The answer to the question clearly also depends on the answer to the
question about what constitutes ``the same'' procedure call.  What I'm
thinking about is a scenario with some kind of optimizing compiler
which does automatic inlining and such.  It is possible that such a
compiler produces several copies of the same procedure call as it
appeared in the original source code.

Unless extreme care is taken, the subsequent code generation phase
could produce different evaluation orders for different copies.  Since
the precise effect of optimization is hard - if not impossible - to
pin down, it seems like a good idea to say that the evaluation order
is undefined, and even different invocations of the same call can
differ here.

Macro expansion can have similar effects of duplicating procedure call
sites.  However, macro-expansion is usually explained in terms of
source-to-source transformations.  Semantic issues like evaluation
order is kept out of the picture until all macros are expanded.
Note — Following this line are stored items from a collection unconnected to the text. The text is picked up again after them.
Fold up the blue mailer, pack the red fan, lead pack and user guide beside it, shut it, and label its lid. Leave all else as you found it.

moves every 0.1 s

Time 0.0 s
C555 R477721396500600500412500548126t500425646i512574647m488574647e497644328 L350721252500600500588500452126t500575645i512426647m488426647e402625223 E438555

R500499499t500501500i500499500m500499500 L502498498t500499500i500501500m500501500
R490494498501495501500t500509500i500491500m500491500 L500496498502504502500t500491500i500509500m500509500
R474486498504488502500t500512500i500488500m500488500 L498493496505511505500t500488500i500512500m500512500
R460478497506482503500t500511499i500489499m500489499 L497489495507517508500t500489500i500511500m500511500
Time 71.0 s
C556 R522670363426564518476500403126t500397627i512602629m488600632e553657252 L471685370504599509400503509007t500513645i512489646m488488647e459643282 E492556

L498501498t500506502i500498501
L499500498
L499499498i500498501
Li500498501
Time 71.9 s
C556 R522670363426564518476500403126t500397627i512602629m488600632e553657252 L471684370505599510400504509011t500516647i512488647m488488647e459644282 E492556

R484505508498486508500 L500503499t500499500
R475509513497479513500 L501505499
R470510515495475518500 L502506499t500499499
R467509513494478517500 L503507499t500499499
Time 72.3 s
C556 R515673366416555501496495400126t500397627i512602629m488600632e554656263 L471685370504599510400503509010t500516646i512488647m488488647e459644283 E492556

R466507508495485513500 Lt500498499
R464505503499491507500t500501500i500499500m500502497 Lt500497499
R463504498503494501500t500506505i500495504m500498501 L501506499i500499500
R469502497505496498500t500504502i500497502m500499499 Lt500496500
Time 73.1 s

I would go with the most general interpretation of the rule:

	* the language definition does not mandate any particular
	  evaluation order
	* the actual evaluation of the arguments for each individual
	  call at runtime must be consistent with some sequential
	  order of evaluation
	* this sequential order (which is only used as a reference order)
	  can be chosen without further constraints for each
	  individual call

Actually, I don't like the second point.  What it says is basically
that there are (C-style) sequence points between arguments of a
procedure call, but it is left open how the arguments are to be filled
into the spaces between those sequence-points.  Why have the sequence
points in the first place?

Consider:

	(a (b (c) (d)) (e (f) (g)))

Here are possible orders of evaluation:

[call to a comes always last.]

Let's pick: call to e before call to b (the other possible choice
works similarly)

Now we are also committed to both f and g coming before b.
Furthermore, b's arguments are evaluated *after* the call to e.  This
leaves us with only 4 possible choices.

g f e d c b a
f g e d c b a
g f e c d b a
f g e c d b a

Correct me if I'm wrong, but in C you are not constrained that much.
In C you can also have:

g f d e c b a
g f d c e b a

and various permutations of the goups consisting of g, f, d, and c.